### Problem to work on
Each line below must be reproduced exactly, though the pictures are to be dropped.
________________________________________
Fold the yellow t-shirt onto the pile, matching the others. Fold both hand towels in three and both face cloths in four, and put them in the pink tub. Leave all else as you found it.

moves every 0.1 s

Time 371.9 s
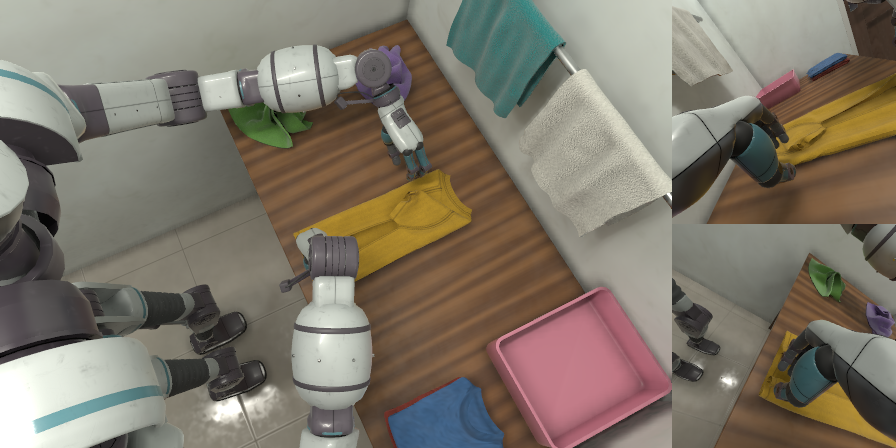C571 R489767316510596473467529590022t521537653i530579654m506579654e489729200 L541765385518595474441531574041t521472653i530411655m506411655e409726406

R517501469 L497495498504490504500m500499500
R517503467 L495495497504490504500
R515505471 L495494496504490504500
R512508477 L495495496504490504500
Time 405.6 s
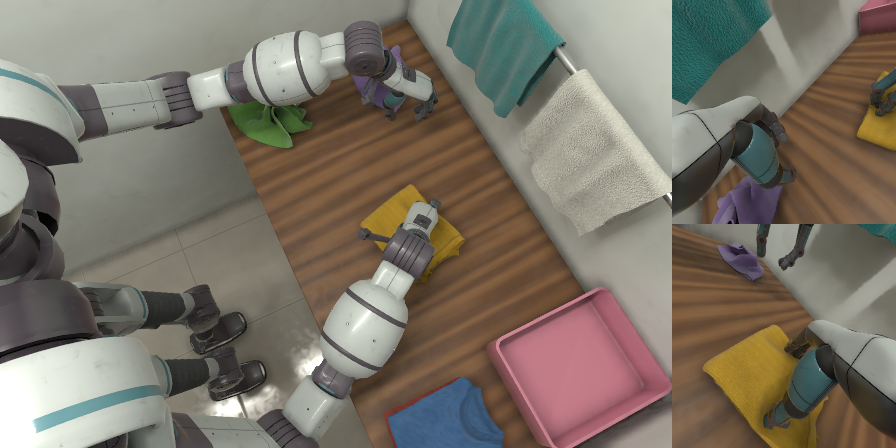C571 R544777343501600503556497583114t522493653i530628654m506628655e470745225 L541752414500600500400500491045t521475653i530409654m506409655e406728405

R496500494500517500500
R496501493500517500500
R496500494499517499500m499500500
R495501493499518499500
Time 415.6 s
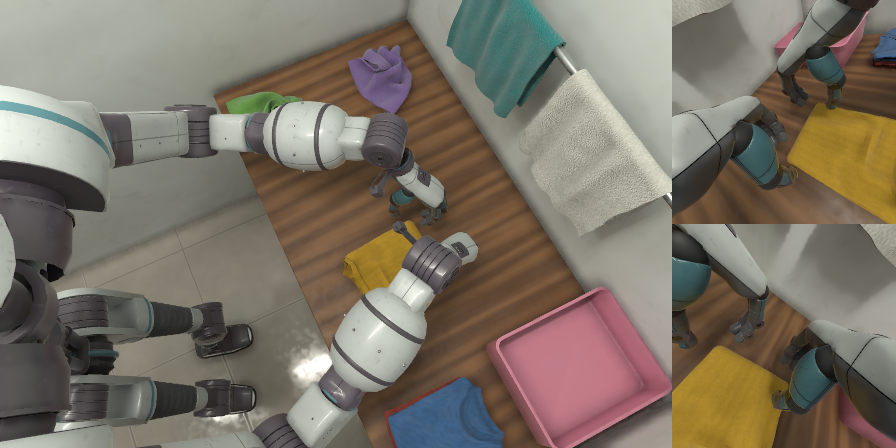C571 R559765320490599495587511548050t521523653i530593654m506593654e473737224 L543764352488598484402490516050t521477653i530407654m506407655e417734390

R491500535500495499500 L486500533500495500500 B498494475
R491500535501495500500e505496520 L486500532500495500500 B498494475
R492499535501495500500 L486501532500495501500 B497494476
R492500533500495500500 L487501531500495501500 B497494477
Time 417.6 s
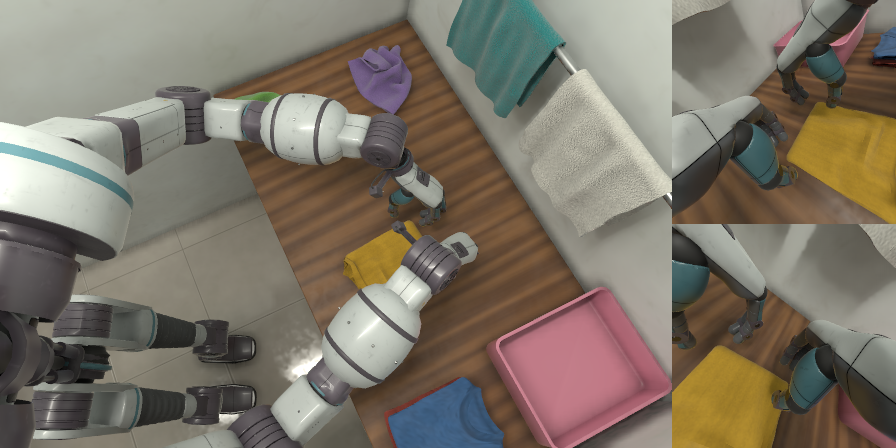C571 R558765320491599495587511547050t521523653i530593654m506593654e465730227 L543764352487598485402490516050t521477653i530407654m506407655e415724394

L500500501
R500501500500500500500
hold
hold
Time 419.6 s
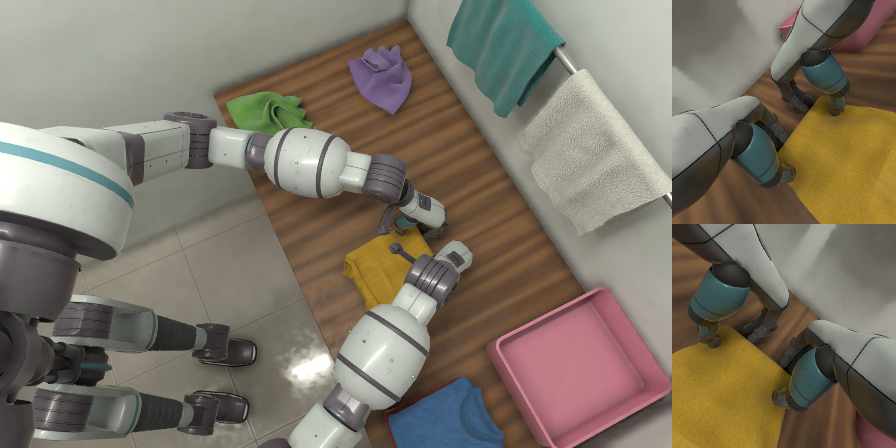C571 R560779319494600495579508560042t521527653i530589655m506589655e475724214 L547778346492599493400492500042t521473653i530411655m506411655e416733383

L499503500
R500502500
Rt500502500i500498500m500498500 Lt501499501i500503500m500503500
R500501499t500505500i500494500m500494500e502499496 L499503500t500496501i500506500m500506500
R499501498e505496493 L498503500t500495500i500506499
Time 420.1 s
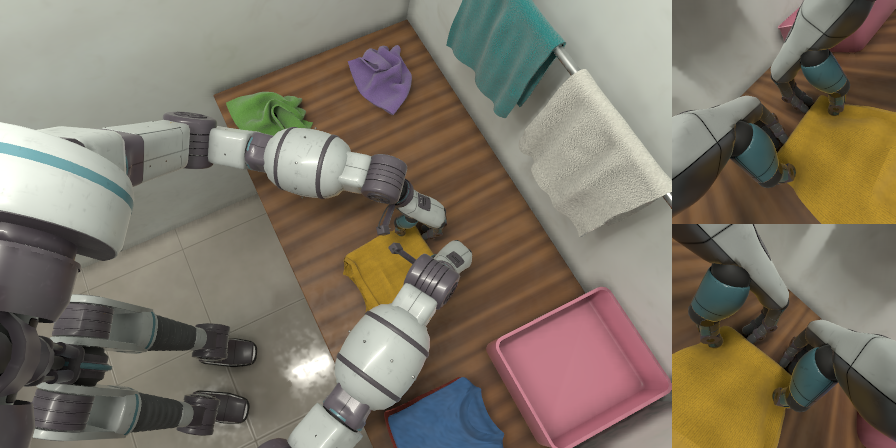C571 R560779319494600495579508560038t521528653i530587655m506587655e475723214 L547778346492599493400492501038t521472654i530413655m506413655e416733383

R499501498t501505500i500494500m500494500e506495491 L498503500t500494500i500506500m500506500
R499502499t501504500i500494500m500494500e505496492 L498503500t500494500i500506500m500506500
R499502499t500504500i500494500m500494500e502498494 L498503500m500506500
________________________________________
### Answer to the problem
Fold the yellow t-shirt onto the pile, matching the others. Fold both hand towels in three and both face cloths in four, and put them in the pink tub. Leave all else as you found it.

moves every 0.1 s

Time 371.9 s
C571 R489767316510596473467529590022t521537653i530579654m506579654e489729200 L541765385518595474441531574041t521472653i530411655m506411655e409726406

R517501469 L497495498504490504500m500499500
R517503467 L495495497504490504500
R515505471 L495494496504490504500
R512508477 L495495496504490504500
Time 405.6 s
C571 R544777343501600503556497583114t522493653i530628654m506628655e470745225 L541752414500600500400500491045t521475653i530409654m506409655e406728405

R496500494500517500500
R496501493500517500500
R496500494499517499500m499500500
R495501493499518499500
Time 415.6 s
C571 R559765320490599495587511548050t521523653i530593654m506593654e473737224 L543764352488598484402490516050t521477653i530407654m506407655e417734390

R491500535500495499500 L486500533500495500500 B498494475
R491500535501495500500e505496520 L486500532500495500500 B498494475
R492499535501495500500 L486501532500495501500 B497494476
R492500533500495500500 L487501531500495501500 B497494477
Time 417.6 s
C571 R558765320491599495587511547050t521523653i530593654m506593654e465730227 L543764352487598485402490516050t521477653i530407654m506407655e415724394

L500500501
R500501500500500500500
hold
hold
Time 419.6 s
C571 R560779319494600495579508560042t521527653i530589655m506589655e475724214 L547778346492599493400492500042t521473653i530411655m506411655e416733383

L499503500
R500502500
Rt500502500i500498500m500498500 Lt501499501i500503500m500503500
R500501499t500505500i500494500m500494500e502499496 L499503500t500496501i500506500m500506500
R499501498e505496493 L498503500t500495500i500506499
Time 420.1 s
C571 R560779319494600495579508560038t521528653i530587655m506587655e475723214 L547778346492599493400492501038t521472654i530413655m506413655e416733383

R499501498t501505500i500494500m500494500e506495491 L498503500t500494500i500506500m500506500
R499502499t501504500i500494500m500494500e505496492 L498503500t500494500i500506500m500506500
R499502499t500504500i500494500m500494500e502498494 L498503500m500506500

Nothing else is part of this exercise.